Fig. 5: Averaged spectral form factor (SFF) with Gaussian filter functions.

a Averaged SFF (black line) over 500 Gaussian windows with each σ = 0.01 and the SFF of a single sample (red line) at μ = 14 with the same σ. The linear ramp predicted by random matrix theory (blue dashed line) is given in Eq. (8). b Averaged SFF (black line) over 100 Gaussian windows with each σ = 0.35 and fitted to it the “hydro-corrected" ramp (red line) of Eq. (9) in comparison with the standard linear ramp (blue dashed line).

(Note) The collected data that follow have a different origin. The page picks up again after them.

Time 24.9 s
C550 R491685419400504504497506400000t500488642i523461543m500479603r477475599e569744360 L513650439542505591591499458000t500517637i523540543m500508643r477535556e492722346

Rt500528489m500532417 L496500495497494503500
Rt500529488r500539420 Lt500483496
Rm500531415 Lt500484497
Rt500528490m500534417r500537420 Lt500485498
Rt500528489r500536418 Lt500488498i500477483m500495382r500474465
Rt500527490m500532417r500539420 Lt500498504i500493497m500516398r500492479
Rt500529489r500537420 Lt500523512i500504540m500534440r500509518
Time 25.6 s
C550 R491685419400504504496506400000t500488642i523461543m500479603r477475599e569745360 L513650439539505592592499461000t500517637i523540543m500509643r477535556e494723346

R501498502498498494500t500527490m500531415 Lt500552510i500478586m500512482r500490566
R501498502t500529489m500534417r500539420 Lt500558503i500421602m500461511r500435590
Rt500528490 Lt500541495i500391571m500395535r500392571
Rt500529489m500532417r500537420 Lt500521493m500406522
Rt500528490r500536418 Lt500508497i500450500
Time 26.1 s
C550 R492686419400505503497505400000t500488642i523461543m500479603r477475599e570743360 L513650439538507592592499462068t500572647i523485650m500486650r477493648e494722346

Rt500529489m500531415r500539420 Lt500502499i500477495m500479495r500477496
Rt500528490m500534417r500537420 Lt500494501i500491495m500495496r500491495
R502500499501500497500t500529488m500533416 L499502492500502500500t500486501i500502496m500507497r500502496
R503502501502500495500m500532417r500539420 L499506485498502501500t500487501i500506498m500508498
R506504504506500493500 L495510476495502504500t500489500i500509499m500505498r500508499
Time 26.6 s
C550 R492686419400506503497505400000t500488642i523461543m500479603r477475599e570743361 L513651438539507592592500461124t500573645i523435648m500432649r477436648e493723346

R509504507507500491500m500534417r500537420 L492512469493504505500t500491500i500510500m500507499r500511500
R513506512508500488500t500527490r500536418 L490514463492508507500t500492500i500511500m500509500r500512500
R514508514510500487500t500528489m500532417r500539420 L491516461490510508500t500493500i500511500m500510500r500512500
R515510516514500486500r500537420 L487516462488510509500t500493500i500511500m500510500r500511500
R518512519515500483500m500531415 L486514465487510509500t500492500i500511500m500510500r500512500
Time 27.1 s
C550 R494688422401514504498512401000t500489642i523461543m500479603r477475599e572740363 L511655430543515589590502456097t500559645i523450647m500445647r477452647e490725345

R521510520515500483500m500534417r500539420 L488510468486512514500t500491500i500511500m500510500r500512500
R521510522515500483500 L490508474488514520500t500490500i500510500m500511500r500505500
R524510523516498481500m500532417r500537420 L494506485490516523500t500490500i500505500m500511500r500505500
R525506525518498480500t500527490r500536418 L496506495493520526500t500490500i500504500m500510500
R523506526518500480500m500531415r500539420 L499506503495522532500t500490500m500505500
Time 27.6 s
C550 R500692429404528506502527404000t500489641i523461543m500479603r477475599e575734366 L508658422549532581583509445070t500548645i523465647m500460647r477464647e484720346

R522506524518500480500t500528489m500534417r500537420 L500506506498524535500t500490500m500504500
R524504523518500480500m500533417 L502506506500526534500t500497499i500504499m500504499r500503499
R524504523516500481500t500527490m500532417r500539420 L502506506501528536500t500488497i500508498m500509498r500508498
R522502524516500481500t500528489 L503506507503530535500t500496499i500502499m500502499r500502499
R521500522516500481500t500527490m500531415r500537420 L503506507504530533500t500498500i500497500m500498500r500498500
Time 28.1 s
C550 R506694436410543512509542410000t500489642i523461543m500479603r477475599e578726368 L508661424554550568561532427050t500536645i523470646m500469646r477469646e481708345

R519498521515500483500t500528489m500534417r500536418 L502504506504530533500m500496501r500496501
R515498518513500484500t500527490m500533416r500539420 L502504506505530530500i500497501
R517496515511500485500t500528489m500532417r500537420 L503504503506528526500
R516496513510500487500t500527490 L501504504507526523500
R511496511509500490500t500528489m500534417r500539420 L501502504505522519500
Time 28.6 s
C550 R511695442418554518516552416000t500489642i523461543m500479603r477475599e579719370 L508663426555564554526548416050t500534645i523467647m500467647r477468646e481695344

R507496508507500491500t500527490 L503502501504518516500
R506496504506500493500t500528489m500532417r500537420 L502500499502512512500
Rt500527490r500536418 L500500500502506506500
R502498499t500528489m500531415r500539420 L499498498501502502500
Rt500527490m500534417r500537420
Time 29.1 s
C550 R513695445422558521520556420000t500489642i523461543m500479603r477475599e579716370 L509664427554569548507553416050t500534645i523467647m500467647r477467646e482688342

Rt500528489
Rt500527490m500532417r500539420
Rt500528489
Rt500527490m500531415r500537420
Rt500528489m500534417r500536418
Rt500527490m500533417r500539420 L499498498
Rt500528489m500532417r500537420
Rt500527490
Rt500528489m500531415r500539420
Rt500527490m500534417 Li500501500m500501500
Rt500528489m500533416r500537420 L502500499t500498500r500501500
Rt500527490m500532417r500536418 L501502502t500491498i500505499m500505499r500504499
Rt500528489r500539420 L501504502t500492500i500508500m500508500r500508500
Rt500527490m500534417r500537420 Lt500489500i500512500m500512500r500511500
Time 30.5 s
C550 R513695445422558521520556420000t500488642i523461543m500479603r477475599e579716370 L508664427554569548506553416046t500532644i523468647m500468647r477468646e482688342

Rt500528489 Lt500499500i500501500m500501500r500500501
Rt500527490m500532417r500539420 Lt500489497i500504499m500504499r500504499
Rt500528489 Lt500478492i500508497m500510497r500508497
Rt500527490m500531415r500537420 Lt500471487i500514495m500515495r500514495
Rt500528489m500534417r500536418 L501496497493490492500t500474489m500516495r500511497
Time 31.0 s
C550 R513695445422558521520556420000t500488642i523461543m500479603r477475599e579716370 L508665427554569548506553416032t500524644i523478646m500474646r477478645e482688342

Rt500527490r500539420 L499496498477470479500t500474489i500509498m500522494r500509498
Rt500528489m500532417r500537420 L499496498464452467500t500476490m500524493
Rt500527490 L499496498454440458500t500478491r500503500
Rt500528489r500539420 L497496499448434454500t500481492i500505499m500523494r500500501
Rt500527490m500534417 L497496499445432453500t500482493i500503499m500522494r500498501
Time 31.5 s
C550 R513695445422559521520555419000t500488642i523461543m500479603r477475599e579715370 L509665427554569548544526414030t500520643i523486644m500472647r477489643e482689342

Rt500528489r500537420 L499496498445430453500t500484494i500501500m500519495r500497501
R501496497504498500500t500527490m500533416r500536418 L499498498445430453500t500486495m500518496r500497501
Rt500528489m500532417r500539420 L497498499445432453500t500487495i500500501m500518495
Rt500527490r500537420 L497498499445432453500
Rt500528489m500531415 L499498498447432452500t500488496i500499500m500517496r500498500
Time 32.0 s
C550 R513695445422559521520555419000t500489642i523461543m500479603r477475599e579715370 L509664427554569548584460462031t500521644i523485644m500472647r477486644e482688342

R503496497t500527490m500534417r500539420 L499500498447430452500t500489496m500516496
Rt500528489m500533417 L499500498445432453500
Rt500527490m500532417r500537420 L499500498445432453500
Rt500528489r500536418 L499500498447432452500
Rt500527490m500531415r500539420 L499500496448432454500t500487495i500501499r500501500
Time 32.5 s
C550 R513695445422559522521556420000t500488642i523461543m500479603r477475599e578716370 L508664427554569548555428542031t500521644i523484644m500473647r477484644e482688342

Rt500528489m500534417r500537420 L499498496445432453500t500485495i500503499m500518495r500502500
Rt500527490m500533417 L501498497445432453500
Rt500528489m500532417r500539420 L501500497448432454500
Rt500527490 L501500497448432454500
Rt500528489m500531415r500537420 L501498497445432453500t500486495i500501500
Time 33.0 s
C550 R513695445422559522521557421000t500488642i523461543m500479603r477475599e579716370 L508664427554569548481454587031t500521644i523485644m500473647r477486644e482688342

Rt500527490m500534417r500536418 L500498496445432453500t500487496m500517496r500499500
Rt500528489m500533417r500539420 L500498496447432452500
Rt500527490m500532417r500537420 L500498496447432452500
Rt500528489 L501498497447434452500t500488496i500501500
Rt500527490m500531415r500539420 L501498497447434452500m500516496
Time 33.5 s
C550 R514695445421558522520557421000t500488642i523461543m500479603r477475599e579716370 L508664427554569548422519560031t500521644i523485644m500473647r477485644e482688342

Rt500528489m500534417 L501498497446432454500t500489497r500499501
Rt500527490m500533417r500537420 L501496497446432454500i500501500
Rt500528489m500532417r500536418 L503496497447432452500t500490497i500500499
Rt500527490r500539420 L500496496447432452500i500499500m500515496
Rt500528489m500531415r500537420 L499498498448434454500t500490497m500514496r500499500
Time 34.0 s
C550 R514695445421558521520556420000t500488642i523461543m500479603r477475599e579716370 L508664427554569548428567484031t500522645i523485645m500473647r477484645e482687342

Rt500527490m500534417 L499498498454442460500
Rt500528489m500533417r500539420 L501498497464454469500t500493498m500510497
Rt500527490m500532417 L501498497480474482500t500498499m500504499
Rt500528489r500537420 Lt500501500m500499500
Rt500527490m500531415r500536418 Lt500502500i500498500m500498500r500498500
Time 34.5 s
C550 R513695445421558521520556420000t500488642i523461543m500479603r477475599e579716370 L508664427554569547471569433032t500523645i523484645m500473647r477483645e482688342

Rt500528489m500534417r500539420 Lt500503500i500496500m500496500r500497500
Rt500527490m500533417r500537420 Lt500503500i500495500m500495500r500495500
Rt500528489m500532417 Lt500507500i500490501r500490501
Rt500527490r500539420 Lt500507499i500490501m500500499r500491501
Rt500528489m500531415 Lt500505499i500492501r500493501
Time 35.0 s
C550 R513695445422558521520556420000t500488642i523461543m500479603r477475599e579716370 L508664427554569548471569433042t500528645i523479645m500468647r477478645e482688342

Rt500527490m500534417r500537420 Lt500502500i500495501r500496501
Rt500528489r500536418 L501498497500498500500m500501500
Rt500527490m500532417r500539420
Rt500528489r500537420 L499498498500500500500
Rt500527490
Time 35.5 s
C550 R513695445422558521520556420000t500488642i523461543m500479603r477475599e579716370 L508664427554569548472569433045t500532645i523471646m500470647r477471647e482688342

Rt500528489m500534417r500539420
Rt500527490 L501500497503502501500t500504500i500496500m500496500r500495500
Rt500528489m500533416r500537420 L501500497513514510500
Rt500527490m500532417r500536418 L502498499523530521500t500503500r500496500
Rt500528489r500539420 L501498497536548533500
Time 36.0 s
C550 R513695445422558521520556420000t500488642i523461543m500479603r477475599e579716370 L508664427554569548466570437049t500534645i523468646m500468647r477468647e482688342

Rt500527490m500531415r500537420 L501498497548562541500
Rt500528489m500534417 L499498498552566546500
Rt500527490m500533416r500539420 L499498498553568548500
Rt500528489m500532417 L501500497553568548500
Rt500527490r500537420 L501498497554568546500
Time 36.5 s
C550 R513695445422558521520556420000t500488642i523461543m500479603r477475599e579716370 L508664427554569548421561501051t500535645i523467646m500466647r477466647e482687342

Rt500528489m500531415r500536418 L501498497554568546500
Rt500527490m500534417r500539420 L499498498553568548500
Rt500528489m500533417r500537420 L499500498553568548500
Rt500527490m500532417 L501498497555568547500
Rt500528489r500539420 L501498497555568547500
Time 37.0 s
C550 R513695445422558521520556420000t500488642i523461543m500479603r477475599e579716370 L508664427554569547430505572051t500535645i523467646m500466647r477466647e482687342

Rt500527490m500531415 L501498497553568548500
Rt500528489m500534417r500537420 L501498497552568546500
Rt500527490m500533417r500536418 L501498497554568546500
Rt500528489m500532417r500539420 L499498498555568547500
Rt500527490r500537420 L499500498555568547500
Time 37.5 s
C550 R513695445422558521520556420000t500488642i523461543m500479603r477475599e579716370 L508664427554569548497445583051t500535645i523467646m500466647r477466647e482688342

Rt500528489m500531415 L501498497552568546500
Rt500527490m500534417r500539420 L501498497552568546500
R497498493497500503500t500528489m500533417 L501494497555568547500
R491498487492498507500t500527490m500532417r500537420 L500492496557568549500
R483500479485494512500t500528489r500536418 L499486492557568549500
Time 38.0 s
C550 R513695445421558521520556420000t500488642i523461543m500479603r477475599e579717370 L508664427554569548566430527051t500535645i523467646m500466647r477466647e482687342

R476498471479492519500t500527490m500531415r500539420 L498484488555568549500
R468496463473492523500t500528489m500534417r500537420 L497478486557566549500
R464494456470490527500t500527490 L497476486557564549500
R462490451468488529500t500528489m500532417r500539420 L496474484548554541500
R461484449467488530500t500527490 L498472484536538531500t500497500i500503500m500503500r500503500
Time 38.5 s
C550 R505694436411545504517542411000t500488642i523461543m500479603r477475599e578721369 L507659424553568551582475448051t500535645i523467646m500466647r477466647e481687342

The Thouless time (green dash-dotted line) extracted from the fit is t_Th/a = 30.14 ± 0.44. The system in (a) and (b) is the same five-plaquette chain with \({j}_{\max }=\frac{3}{2}\), ag² = 1.05 and open boundary conditions j = {1, 1, 1, 0}. The sampling of the Gaussian means is performed between E = [10, 22], which for this region of the spectrum results in a Heisenberg time t_H/a ≈ 3.818 × 10⁴ (gray long-dashed line). In both cases, the averaged SFF's were further smoothed using a temporal running average, which is a common additional procedure in SFF calculations alongside spectral averaging^100,101.